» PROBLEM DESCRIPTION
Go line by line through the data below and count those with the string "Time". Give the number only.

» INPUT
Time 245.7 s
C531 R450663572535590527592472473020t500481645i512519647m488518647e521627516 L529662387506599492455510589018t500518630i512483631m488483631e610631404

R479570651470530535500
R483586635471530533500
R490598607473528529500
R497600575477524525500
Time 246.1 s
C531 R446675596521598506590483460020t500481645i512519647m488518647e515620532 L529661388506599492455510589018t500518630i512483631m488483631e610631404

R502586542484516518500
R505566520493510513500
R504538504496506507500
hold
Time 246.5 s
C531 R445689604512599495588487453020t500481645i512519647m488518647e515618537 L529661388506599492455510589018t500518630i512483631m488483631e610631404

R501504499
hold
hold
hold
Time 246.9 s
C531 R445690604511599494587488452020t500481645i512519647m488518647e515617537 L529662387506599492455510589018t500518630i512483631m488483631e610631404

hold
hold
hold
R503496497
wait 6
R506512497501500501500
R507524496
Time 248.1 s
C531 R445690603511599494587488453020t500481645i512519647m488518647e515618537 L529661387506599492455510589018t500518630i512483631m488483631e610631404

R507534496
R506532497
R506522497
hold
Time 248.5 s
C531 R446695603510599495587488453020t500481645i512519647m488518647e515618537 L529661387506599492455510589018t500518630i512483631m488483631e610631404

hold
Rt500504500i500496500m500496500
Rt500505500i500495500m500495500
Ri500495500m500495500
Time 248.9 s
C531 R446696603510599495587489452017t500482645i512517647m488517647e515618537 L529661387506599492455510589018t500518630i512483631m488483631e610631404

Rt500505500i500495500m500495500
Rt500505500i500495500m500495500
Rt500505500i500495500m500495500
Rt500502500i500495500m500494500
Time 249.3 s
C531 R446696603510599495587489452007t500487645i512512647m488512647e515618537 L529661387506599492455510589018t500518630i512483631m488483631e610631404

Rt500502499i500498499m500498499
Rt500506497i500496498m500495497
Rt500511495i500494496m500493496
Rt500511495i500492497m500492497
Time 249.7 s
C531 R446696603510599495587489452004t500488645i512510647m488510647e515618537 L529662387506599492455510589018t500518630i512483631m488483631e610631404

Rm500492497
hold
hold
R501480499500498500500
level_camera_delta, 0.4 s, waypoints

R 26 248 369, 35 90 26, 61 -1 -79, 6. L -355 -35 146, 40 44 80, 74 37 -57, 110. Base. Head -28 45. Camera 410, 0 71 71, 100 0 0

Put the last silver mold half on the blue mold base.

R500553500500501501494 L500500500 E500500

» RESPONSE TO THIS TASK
9